Pinkerton: Several things drove the Barnett sale. One, as the Marcellus and some of our other plays like the St. Louis and Mississippi Lime started looking better and better and the risk went down, the economics of those plays looked better than the Barnett. We made a decision to sell the Barnett to reinvest those proceeds into what we thought were higher-quality and higher-return plays.

Also, there was a lot of speculation in the market in terms of how we were going to fund all this Marcellus drilling. There was some trepidation that we were going to have to do a joint venture or do a big equity issuance or a combination. As we modeled the play, it became clear to us there was another way to finance it without having to sell off the upside in a joint venture or dilute ourselves in an equity raise. That was to sell other properties to help fund the growth.

That was a good decision for our shareholders, and it has worked out better than I thought. We replaced 20% of our total production from the Barnett in five months, which is amazing. We’re taking that money and using some of it to drill more Marcellus, St. Louis and Mississippian wells that are lower cost to drill and complete. It’s going to drive down our LOE (lease operating expense) per Mcfe and make us more profitable.

Investor: Was a joint venture entirely out of the question?

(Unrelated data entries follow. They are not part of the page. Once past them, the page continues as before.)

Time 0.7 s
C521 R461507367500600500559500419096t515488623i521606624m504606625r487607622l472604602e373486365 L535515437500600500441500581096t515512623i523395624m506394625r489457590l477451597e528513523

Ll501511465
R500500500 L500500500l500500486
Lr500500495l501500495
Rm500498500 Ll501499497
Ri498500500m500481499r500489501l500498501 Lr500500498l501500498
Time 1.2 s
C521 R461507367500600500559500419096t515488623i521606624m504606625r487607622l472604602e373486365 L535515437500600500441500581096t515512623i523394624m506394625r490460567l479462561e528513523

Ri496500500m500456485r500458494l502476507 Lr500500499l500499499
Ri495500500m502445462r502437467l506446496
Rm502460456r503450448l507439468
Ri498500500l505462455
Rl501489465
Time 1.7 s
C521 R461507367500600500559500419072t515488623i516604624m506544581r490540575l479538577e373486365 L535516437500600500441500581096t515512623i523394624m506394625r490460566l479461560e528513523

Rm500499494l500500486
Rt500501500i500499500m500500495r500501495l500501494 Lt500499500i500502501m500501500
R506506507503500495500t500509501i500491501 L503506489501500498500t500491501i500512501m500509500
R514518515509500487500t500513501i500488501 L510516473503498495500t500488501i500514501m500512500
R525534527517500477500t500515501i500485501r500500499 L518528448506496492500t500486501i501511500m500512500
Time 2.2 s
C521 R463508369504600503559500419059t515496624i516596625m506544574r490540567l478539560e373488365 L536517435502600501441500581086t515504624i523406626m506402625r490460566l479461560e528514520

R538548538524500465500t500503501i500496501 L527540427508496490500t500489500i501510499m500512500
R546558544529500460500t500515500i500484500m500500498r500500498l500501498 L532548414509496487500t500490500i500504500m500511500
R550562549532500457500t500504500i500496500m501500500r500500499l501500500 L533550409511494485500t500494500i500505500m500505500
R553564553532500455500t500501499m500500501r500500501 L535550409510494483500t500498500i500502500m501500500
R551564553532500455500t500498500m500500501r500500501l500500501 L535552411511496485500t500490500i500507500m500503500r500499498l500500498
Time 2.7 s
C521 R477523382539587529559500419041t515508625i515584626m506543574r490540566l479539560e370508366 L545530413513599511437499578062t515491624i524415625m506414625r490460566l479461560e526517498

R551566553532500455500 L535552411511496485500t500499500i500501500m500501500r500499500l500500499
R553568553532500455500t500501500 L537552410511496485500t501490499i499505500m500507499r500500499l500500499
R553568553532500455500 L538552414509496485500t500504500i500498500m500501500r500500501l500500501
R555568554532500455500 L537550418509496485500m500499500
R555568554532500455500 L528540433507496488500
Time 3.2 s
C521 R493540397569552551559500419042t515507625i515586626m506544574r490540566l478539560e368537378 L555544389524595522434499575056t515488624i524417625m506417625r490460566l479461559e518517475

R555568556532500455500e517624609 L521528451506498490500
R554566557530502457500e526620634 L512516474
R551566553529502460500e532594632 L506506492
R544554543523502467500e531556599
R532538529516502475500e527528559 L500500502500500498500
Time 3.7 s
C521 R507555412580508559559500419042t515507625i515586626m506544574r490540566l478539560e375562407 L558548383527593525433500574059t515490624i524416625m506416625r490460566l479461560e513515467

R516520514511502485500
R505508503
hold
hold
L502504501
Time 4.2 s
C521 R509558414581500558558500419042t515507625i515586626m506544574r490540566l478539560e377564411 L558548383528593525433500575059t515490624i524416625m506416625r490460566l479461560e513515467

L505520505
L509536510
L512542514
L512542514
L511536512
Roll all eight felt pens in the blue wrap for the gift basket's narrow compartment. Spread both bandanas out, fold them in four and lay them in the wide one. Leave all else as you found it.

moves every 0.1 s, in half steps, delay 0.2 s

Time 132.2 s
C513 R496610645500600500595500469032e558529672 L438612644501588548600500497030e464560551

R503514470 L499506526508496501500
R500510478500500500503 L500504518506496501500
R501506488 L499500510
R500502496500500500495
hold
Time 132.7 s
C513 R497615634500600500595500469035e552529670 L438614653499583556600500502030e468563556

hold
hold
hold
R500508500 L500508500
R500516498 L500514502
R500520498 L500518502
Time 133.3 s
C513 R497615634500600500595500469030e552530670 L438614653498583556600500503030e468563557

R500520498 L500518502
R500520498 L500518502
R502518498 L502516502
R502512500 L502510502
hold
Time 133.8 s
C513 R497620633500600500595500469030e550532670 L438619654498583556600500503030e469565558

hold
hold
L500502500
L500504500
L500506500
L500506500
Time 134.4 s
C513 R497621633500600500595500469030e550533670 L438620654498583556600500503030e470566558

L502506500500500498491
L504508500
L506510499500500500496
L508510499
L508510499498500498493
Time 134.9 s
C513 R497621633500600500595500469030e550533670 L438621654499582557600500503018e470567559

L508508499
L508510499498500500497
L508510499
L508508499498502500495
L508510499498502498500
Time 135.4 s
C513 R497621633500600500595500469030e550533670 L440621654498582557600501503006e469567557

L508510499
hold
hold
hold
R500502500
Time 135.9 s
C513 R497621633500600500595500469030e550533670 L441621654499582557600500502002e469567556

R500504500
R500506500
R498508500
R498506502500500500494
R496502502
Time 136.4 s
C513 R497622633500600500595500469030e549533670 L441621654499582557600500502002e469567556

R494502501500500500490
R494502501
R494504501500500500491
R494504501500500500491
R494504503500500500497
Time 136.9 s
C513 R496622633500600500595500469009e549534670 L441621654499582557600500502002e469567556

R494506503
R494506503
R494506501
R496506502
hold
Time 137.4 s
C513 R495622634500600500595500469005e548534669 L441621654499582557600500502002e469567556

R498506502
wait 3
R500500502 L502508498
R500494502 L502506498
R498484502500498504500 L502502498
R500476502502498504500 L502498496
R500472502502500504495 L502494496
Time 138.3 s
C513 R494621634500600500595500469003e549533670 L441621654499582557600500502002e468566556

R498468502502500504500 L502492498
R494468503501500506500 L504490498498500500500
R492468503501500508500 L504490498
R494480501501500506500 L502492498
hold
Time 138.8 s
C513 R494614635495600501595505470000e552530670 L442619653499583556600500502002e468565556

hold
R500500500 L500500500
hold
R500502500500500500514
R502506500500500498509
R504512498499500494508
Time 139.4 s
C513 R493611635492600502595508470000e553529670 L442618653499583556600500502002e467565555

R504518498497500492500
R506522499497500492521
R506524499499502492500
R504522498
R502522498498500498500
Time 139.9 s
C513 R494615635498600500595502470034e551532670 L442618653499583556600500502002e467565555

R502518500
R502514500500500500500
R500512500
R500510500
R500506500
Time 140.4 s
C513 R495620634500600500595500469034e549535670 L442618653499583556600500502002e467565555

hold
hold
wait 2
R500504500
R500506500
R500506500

Pinkerton: Call it what you want, but joint ventures are just asset sales. You’re selling off part of your assets in exchange for cash to help fund your development. Instead of selling our best asset through a joint venture, it made more sense to sell our lower-quality assets. I want more Marcellus, not less. We want to hold onto every high-quality Marcellus acre we can get our hands on, because the returns are so good.

Investor: Do you have the capital you need to execute your plan?

Pinkerton: We do. We did the Barnett deal at $900 million. That capital allowed us to completely pay off our bank debt and have about $300 million in the bank. We still have our $2-billion credit facility when we use up that excess cash. We’ll just eat into the credit line a little as we drill up.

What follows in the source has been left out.